Various runtime::ttmetal CQExecutor buffer map improvements / segfaul…

…t workaround / TTMetal Tests (#529)

* A pair of runtime::ttmetal CQExecutor buffer map improvements (#408)
 - Prevent duplicate Buffers from being created inside
   CreateBufferCommand handler by checking for existence in buffers umap.
 - Change to use buffers.erase() in DeallocateBufferCommand to
   actually remove the entry from buffers umap.

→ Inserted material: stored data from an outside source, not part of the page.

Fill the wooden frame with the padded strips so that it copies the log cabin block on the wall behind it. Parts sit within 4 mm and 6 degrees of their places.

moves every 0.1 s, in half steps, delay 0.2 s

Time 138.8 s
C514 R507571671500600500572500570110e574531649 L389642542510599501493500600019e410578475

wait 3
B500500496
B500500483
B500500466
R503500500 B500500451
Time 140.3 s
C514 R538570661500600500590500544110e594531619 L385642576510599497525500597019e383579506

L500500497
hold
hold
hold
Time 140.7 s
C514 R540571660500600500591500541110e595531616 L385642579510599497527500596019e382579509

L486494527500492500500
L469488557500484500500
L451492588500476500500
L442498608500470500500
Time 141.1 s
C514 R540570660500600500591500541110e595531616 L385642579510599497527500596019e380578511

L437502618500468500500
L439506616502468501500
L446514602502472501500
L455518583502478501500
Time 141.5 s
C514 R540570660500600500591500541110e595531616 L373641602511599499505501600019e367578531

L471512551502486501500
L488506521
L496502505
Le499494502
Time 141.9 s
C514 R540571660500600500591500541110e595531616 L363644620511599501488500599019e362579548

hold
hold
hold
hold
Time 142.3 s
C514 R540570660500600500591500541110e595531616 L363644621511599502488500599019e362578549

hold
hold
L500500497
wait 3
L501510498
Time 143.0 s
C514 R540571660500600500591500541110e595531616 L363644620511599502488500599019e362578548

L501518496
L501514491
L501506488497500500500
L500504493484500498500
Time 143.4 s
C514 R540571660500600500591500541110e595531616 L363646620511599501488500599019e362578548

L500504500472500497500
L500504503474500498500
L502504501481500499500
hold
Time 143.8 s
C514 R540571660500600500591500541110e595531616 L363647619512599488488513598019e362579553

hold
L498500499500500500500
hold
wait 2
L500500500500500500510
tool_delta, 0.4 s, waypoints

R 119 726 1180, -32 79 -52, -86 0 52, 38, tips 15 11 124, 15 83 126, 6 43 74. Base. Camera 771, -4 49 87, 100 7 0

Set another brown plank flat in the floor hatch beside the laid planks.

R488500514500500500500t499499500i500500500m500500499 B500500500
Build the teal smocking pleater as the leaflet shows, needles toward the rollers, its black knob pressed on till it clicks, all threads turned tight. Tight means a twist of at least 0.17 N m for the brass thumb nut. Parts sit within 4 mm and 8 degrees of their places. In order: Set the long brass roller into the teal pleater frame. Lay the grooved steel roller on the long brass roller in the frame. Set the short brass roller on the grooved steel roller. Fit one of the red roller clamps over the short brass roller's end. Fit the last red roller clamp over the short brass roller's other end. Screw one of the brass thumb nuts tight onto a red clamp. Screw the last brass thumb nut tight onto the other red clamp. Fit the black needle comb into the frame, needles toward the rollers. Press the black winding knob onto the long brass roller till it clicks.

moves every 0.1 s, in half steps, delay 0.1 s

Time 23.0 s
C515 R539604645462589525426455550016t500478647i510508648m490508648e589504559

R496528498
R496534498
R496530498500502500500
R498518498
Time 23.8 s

Buffer will
   still be destroyed because it goes out of scope.
 - Neither of these help with the original segfault in this ticket
   but these were found through visual observation.

* Temporary Workaround for tt-metal Segfaults during teardown (#408)
 - A hack, in createBufferFromTensorRef(), remove when proper
   bug fix is made in tt-metal and propagates here.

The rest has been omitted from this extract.